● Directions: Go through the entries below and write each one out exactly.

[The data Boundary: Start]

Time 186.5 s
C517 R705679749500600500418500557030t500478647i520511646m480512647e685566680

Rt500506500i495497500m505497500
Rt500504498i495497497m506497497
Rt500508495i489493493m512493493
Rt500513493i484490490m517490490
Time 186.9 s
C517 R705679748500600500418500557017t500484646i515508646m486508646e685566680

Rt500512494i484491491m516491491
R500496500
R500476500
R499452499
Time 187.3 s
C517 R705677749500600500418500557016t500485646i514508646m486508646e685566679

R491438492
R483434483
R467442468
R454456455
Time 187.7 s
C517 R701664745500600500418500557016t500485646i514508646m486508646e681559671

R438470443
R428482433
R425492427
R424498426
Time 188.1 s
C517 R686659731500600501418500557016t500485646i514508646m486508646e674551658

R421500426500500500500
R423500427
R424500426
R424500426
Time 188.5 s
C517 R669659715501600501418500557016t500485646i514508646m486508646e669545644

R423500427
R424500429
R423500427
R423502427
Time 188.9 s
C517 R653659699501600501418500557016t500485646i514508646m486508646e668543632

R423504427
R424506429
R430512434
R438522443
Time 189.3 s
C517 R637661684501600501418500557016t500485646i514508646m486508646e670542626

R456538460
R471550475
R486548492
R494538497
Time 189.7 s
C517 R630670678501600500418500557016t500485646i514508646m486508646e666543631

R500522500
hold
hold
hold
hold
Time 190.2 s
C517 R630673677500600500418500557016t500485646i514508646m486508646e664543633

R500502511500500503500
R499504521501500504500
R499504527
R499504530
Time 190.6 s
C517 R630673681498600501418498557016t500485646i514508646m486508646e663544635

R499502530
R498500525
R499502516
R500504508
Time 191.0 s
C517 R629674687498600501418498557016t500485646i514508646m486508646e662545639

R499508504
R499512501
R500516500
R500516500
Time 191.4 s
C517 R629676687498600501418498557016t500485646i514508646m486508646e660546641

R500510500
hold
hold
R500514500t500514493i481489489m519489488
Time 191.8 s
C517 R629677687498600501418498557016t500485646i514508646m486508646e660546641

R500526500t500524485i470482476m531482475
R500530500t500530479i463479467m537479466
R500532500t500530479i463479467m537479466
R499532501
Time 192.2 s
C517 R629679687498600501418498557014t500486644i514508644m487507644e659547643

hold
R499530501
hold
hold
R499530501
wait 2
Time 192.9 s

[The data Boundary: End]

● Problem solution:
Time 186.5 s
C517 R705679749500600500418500557030t500478647i520511646m480512647e685566680

Rt500506500i495497500m505497500
Rt500504498i495497497m506497497
Rt500508495i489493493m512493493
Rt500513493i484490490m517490490
Time 186.9 s
C517 R705679748500600500418500557017t500484646i515508646m486508646e685566680

Rt500512494i484491491m516491491
R500496500
R500476500
R499452499
Time 187.3 s
C517 R705677749500600500418500557016t500485646i514508646m486508646e685566679

R491438492
R483434483
R467442468
R454456455
Time 187.7 s
C517 R701664745500600500418500557016t500485646i514508646m486508646e681559671

R438470443
R428482433
R425492427
R424498426
Time 188.1 s
C517 R686659731500600501418500557016t500485646i514508646m486508646e674551658

R421500426500500500500
R423500427
R424500426
R424500426
Time 188.5 s
C517 R669659715501600501418500557016t500485646i514508646m486508646e669545644

R423500427
R424500429
R423500427
R423502427
Time 188.9 s
C517 R653659699501600501418500557016t500485646i514508646m486508646e668543632

R423504427
R424506429
R430512434
R438522443
Time 189.3 s
C517 R637661684501600501418500557016t500485646i514508646m486508646e670542626

R456538460
R471550475
R486548492
R494538497
Time 189.7 s
C517 R630670678501600500418500557016t500485646i514508646m486508646e666543631

R500522500
hold
hold
hold
hold
Time 190.2 s
C517 R630673677500600500418500557016t500485646i514508646m486508646e664543633

R500502511500500503500
R499504521501500504500
R499504527
R499504530
Time 190.6 s
C517 R630673681498600501418498557016t500485646i514508646m486508646e663544635

R499502530
R498500525
R499502516
R500504508
Time 191.0 s
C517 R629674687498600501418498557016t500485646i514508646m486508646e662545639

R499508504
R499512501
R500516500
R500516500
Time 191.4 s
C517 R629676687498600501418498557016t500485646i514508646m486508646e660546641

R500510500
hold
hold
R500514500t500514493i481489489m519489488
Time 191.8 s
C517 R629677687498600501418498557016t500485646i514508646m486508646e660546641

R500526500t500524485i470482476m531482475
R500530500t500530479i463479467m537479466
R500532500t500530479i463479467m537479466
R499532501
Time 192.2 s
C517 R629679687498600501418498557014t500486644i514508644m487507644e659547643

hold
R499530501
hold
hold
R499530501
wait 2
Time 192.9 s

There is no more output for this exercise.